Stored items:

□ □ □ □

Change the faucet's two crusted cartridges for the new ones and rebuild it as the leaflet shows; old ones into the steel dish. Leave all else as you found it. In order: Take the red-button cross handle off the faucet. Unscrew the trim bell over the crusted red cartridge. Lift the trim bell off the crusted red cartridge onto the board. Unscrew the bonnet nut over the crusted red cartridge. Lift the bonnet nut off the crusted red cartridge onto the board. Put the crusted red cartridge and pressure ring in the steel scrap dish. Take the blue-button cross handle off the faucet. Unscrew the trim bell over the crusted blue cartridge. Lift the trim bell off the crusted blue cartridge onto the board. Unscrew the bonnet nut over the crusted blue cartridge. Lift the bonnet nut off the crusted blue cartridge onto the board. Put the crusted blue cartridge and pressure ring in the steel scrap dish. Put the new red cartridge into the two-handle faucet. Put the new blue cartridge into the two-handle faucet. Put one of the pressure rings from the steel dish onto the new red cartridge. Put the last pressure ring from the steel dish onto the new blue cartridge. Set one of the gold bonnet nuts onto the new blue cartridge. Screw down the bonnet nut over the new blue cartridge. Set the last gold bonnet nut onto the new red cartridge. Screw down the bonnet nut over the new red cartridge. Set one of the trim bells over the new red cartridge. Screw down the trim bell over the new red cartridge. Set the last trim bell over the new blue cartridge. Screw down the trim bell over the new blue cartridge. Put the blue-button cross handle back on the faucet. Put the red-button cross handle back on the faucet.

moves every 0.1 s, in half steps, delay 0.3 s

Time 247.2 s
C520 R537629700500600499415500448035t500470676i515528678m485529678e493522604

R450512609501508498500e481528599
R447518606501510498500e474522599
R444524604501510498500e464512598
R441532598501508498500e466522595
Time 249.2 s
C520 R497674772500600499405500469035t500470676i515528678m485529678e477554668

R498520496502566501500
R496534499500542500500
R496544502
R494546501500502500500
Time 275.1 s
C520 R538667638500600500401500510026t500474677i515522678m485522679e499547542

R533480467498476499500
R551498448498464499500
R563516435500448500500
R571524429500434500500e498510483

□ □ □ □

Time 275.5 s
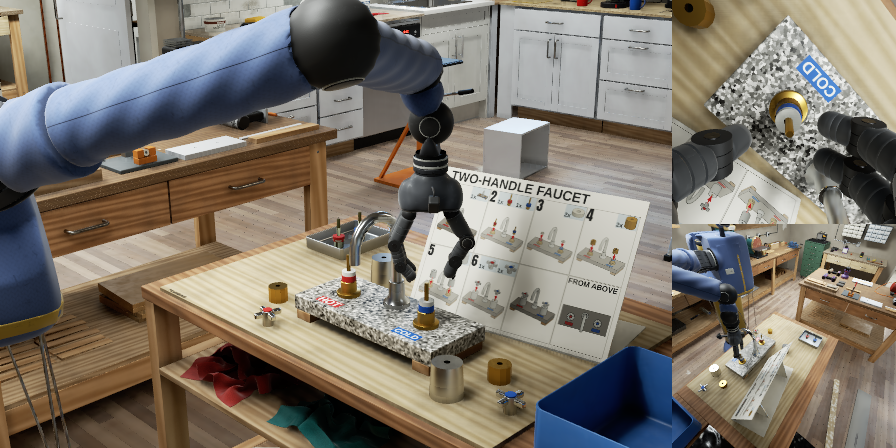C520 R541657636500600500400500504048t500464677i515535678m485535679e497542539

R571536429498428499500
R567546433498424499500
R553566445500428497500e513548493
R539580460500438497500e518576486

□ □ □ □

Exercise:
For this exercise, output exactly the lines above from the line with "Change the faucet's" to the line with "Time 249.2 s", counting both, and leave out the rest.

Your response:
Change the faucet's two crusted cartridges for the new ones and rebuild it as the leaflet shows; old ones into the steel dish. Leave all else as you found it. In order: Take the red-button cross handle off the faucet. Unscrew the trim bell over the crusted red cartridge. Lift the trim bell off the crusted red cartridge onto the board. Unscrew the bonnet nut over the crusted red cartridge. Lift the bonnet nut off the crusted red cartridge onto the board. Put the crusted red cartridge and pressure ring in the steel scrap dish. Take the blue-button cross handle off the faucet. Unscrew the trim bell over the crusted blue cartridge. Lift the trim bell off the crusted blue cartridge onto the board. Unscrew the bonnet nut over the crusted blue cartridge. Lift the bonnet nut off the crusted blue cartridge onto the board. Put the crusted blue cartridge and pressure ring in the steel scrap dish. Put the new red cartridge into the two-handle faucet. Put the new blue cartridge into the two-handle faucet. Put one of the pressure rings from the steel dish onto the new red cartridge. Put the last pressure ring from the steel dish onto the new blue cartridge. Set one of the gold bonnet nuts onto the new blue cartridge. Screw down the bonnet nut over the new blue cartridge. Set the last gold bonnet nut onto the new red cartridge. Screw down the bonnet nut over the new red cartridge. Set one of the trim bells over the new red cartridge. Screw down the trim bell over the new red cartridge. Set the last trim bell over the new blue cartridge. Screw down the trim bell over the new blue cartridge. Put the blue-button cross handle back on the faucet. Put the red-button cross handle back on the faucet.

moves every 0.1 s, in half steps, delay 0.3 s

Time 247.2 s
C520 R537629700500600499415500448035t500470676i515528678m485529678e493522604

R450512609501508498500e481528599
R447518606501510498500e474522599
R444524604501510498500e464512598
R441532598501508498500e466522595
Time 249.2 s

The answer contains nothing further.